The operative code would be as follows:

Pass by value: L R10,FW1 Load the value at FW1

Pass by reference: LA R10,FW1 Load the address of FW1

Returning Function Values

There is a simple solution here that is motivated by two facts.

1. The function stores its return value as its last step.

2. The first thing the calling code should do is to retrieve that value.

This simple solution is to allocate one or more registers to return function values. There seem to be no drawbacks
to this mechanism. As we have seen above, it works rather well with recursive functions. The solution used in
these lectures was to use R7 to return the value.

The CDC–6600 FORTRAN solution was to use one or two registers as needed.

CDC Nerds note that the actual register names are X6 and X7.

Argument Passing: Version 1 (Based on Early CDC–6400 FORTRAN)

Pass the arguments in the general–purpose registers.
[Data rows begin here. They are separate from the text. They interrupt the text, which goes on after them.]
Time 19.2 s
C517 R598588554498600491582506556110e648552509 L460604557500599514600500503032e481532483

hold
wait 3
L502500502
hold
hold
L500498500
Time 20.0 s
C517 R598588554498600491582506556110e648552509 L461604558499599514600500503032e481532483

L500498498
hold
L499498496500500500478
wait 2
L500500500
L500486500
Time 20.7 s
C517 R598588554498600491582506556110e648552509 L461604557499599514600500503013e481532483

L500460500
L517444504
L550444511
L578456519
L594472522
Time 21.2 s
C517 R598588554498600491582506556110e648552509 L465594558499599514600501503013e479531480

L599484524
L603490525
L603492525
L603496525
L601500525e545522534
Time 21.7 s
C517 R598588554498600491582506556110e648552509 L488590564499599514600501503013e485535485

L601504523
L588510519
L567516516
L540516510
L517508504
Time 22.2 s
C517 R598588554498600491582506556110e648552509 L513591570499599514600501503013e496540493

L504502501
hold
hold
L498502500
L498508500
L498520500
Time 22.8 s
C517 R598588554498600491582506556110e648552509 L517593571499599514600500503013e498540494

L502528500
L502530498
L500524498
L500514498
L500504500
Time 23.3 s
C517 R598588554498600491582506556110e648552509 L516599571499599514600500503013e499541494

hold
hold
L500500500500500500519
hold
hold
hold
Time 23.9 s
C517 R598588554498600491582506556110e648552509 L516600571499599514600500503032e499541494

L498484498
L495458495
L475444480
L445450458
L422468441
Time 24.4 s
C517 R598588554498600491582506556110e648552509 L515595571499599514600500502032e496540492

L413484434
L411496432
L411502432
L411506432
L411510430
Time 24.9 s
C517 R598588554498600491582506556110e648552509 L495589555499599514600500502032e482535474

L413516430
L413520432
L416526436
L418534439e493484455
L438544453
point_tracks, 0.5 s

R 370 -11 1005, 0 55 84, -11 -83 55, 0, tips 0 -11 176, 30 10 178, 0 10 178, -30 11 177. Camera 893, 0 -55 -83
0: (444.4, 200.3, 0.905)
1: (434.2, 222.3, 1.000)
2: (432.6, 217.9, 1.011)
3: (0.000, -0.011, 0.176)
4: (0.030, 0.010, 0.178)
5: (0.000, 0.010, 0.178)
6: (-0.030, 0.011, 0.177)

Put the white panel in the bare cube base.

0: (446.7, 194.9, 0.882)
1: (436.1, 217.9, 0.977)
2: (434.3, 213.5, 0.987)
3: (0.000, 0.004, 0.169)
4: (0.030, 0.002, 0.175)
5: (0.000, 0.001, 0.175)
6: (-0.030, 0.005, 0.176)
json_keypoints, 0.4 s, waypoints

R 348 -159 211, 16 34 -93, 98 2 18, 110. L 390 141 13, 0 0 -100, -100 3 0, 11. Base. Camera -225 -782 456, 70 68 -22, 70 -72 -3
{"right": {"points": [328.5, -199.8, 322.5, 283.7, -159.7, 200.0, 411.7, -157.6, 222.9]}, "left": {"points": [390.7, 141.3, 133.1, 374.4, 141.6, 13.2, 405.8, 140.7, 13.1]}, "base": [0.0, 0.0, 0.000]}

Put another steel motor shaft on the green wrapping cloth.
Here we use the actual names of the registers: X0 through X7.
Register X0 was not used for a reason that I cannot remember.

Registers X1 through X5 are used to pass five arguments.

Registers X6 and X7 are used to return the value of a function.

This is a very efficient mechanism for passing arguments. The problem arises when one wants more than five arguments
to be passed. There is also a severe problem in adapting this scheme to recursive subroutines. We shall not discuss this
at present for two reasons.

1. We shall meet the identical problem later, in a more general context.

2. None of the CDC machines was designed to support recursion.

Argument Passing: Version 2 (Based on Later CDC–6400 FORTRAN)

In this design, only two values are placed on the stack. Each is an address.

The return address.

The address of a memory block containing the number of arguments
and an entry (value or address) for each of the arguments.

This method allows for passing a large number of arguments.

This method can be generalized to be compatible with the modern stack–based protocols.

Example Code Based on CDC–6600 FORTRAN

Here is IBM/System 370 assembly language written in the form that the CDC FORTRAN compiler might have
emitted. Consider a function with three arguments. The call in assembly language might be.

LA R8,FRET ADDRESS OF STATEMENT TO BE
EXECUTED NEXT.

STKPUSH R8,R PLACE ADDRESS ONTO STACK

LA R8,FARGS LOAD ADDRESS OF ARGUMENT BLOCK

STKPUSH R8,R PLACE THAT ONTO THE STACK

B THEFUNC BRANCH DIRECTLY TO SUBROUTINE

A0 DC F‘3’ THE NUMBER OF ARGUMENTS

A1 DS F HOLDS THE FIRST ARGUMENT

A2 DS F HOLDS THE SECOND ARGUMENT

A3 DS F HOLDS THE THIRD ARGUMENT

FRET The instruction to be executed on return.

This cannot be used with recursive subroutines or functions.

The Solution: Use a Stack for Everything

We now turn our attention to a problem associated with writing a compiler. The specifications for the high–level language
state that recursion is to be supported, both for subroutines and functions. It is very desirable to have only one mechanism
for subroutine linkage. Some architectures, such as the VAX–11/780 did support multiple linkages, but a compiler writer
would not find that desirable. Software designers who write compilers do not like a complex assembly language; they
want simplicity.

We have a number of issues to consider:

1. How to handle the return address. This, we have discussed.

2. How to handle the arguments passed to the subroutine or function.

We have just mentioned this one.

3. How to handle the arguments and values local to the subroutine or function.

The answer is simple: put everything on the stack.

Summary of Our Approach to Recursion

Here is an approach to recursive programming that is in step with the current practice. First, we note that all recursive programming
is to be written in a high–level language; thus, the generation of the actual recursive code will be the job of a sophisticated compiler.

Consider a function call, such as Y = F1(A, B, C).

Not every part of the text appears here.